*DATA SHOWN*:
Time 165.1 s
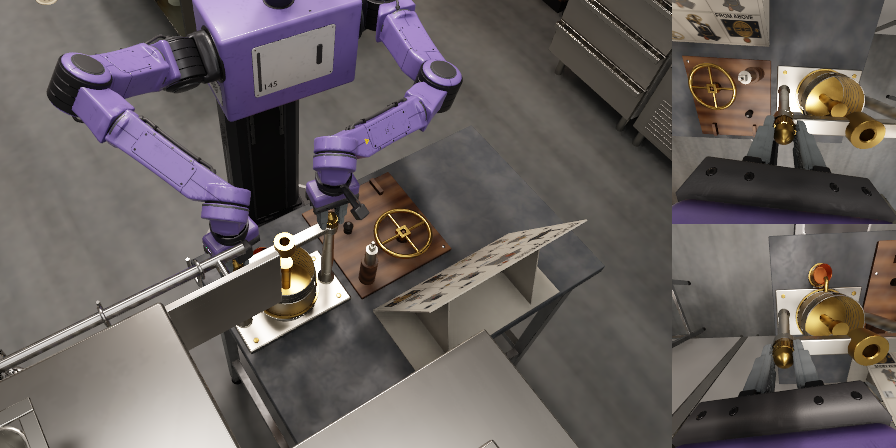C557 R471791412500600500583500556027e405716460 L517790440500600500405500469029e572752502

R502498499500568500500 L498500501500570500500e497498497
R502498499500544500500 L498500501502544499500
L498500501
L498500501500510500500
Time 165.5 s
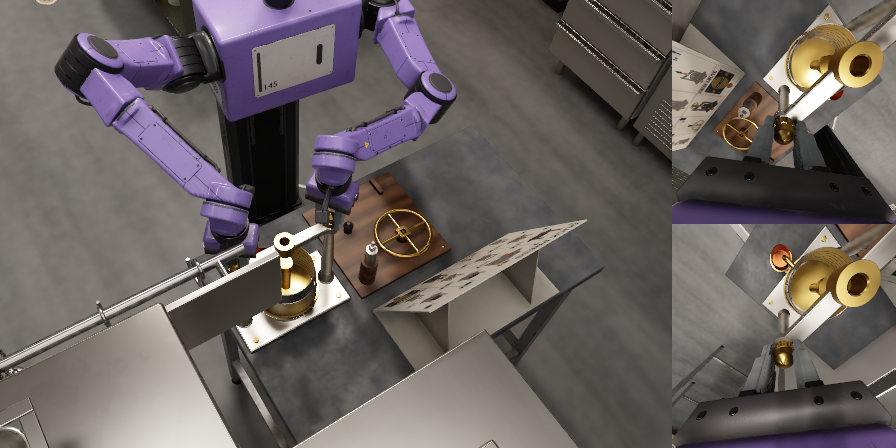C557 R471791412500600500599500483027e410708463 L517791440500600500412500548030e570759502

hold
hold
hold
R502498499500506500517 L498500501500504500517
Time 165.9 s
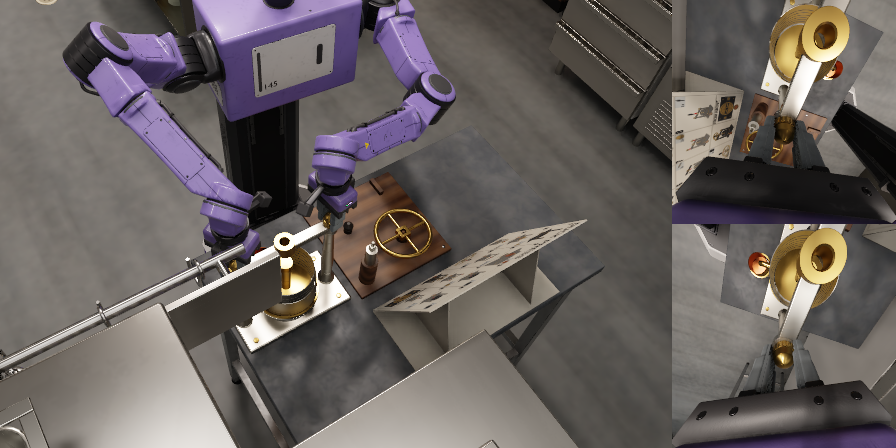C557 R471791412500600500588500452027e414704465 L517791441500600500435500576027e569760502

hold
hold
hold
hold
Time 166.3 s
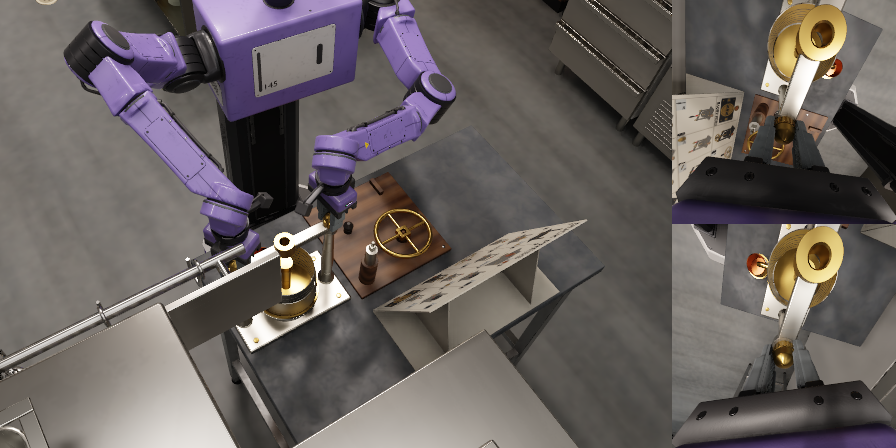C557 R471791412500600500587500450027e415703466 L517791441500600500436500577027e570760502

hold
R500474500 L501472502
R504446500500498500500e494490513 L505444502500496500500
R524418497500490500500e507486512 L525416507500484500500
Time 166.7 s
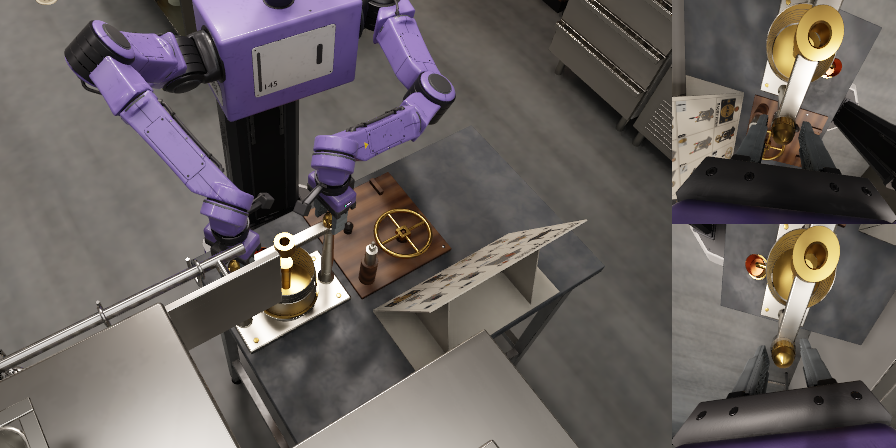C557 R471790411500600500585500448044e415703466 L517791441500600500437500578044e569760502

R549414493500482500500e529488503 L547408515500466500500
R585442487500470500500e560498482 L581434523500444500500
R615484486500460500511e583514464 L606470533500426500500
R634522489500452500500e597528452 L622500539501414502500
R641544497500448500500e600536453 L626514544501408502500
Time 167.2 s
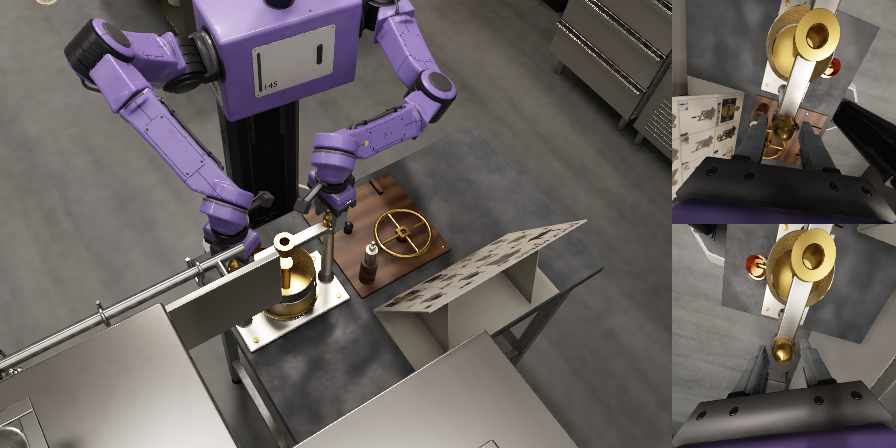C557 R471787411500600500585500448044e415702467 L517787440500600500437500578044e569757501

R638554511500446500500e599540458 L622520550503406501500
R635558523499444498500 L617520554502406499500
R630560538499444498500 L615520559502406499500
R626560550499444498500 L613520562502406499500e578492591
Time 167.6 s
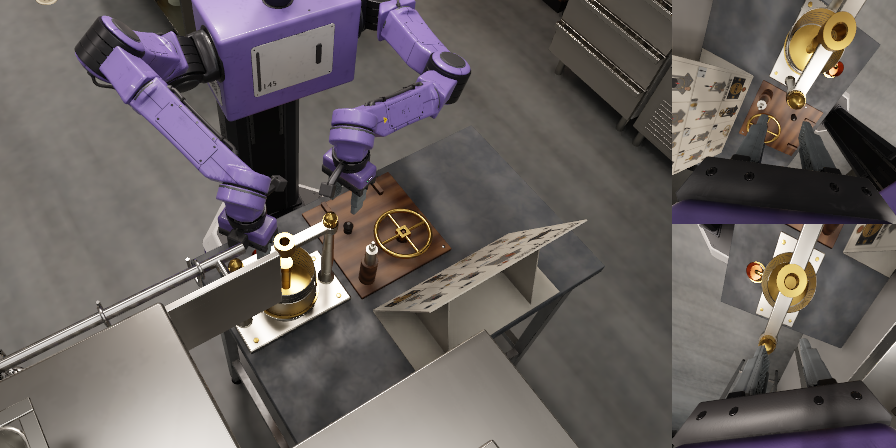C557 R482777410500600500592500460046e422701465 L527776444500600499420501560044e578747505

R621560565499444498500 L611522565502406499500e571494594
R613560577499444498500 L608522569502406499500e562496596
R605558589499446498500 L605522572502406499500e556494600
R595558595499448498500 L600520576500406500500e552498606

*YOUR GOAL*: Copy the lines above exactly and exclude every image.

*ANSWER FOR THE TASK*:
Time 165.1 s
C557 R471791412500600500583500556027e405716460 L517790440500600500405500469029e572752502

R502498499500568500500 L498500501500570500500e497498497
R502498499500544500500 L498500501502544499500
L498500501
L498500501500510500500
Time 165.5 s
C557 R471791412500600500599500483027e410708463 L517791440500600500412500548030e570759502

hold
hold
hold
R502498499500506500517 L498500501500504500517
Time 165.9 s
C557 R471791412500600500588500452027e414704465 L517791441500600500435500576027e569760502

hold
hold
hold
hold
Time 166.3 s
C557 R471791412500600500587500450027e415703466 L517791441500600500436500577027e570760502

hold
R500474500 L501472502
R504446500500498500500e494490513 L505444502500496500500
R524418497500490500500e507486512 L525416507500484500500
Time 166.7 s
C557 R471790411500600500585500448044e415703466 L517791441500600500437500578044e569760502

R549414493500482500500e529488503 L547408515500466500500
R585442487500470500500e560498482 L581434523500444500500
R615484486500460500511e583514464 L606470533500426500500
R634522489500452500500e597528452 L622500539501414502500
R641544497500448500500e600536453 L626514544501408502500
Time 167.2 s
C557 R471787411500600500585500448044e415702467 L517787440500600500437500578044e569757501

R638554511500446500500e599540458 L622520550503406501500
R635558523499444498500 L617520554502406499500
R630560538499444498500 L615520559502406499500
R626560550499444498500 L613520562502406499500e578492591
Time 167.6 s
C557 R482777410500600500592500460046e422701465 L527776444500600499420501560044e578747505

R621560565499444498500 L611522565502406499500e571494594
R613560577499444498500 L608522569502406499500e562496596
R605558589499446498500 L605522572502406499500e556494600
R595558595499448498500 L600520576500406500500e552498606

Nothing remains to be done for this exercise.